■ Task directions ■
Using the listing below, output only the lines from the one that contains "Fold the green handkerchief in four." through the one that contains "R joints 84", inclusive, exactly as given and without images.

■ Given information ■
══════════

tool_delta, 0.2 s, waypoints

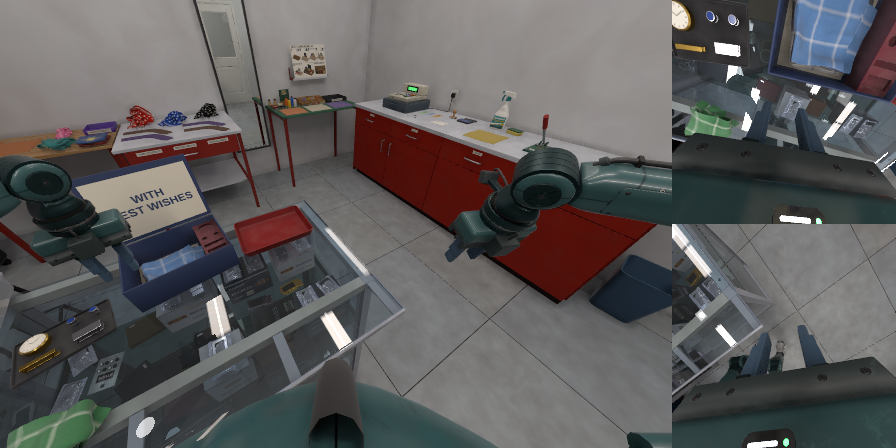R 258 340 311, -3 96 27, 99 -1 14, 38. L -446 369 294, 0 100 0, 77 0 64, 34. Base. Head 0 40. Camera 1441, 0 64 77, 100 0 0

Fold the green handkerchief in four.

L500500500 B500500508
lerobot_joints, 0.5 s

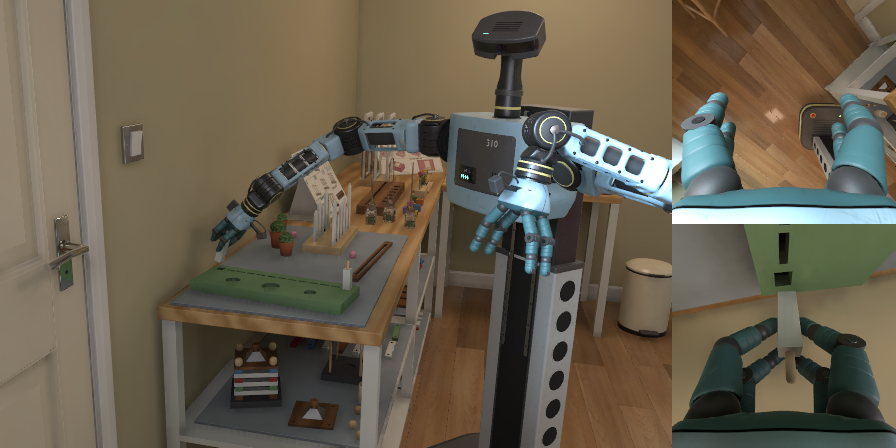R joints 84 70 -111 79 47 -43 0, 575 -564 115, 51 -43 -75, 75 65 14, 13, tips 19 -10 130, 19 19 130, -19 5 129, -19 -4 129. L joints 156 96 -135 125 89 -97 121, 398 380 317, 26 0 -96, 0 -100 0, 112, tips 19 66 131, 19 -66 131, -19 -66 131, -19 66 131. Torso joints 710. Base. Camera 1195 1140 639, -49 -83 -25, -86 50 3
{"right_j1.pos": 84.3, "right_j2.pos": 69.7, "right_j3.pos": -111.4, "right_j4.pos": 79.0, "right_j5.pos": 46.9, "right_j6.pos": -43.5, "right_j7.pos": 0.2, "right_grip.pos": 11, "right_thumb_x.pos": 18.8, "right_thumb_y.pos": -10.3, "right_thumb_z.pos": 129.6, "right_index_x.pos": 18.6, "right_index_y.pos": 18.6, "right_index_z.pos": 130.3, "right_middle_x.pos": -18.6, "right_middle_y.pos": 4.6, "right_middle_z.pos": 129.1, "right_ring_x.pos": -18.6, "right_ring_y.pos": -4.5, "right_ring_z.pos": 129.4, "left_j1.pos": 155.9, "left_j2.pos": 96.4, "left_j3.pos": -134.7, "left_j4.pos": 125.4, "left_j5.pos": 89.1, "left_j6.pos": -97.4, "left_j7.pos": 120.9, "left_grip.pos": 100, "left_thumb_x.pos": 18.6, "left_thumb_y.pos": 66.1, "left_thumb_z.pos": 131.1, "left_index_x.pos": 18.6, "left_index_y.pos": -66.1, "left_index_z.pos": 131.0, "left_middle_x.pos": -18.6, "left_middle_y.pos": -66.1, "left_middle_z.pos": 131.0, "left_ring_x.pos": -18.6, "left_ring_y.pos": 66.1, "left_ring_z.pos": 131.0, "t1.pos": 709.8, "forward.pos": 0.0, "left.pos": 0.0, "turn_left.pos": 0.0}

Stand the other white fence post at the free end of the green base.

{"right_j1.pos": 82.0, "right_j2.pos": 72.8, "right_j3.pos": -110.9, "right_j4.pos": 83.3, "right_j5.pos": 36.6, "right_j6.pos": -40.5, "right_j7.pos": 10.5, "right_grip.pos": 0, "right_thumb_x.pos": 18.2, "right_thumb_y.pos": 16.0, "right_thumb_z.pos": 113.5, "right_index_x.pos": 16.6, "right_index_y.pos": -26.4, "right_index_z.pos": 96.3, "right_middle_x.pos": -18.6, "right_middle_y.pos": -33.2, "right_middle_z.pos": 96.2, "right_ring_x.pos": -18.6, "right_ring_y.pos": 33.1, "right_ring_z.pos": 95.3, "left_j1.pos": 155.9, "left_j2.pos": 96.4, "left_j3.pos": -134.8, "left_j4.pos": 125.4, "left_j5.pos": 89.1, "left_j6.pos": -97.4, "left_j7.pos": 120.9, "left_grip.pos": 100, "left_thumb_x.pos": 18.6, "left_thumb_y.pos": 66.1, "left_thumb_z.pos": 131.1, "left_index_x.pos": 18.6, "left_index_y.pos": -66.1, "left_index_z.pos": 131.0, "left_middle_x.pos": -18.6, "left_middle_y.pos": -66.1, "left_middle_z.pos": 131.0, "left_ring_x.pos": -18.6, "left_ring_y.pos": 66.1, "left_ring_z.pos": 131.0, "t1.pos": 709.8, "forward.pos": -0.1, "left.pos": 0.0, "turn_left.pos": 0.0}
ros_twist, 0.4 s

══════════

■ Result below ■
Fold the green handkerchief in four.

L500500500 B500500508
lerobot_joints, 0.5 s

R joints 84 70 -111 79 47 -43 0, 575 -564 115, 51 -43 -75, 75 65 14, 13, tips 19 -10 130, 19 19 130, -19 5 129, -19 -4 129. L joints 156 96 -135 125 89 -97 121, 398 380 317, 26 0 -96, 0 -100 0, 112, tips 19 66 131, 19 -66 131, -19 -66 131, -19 66 131. Torso joints 710. Base. Camera 1195 1140 639, -49 -83 -25, -86 50 3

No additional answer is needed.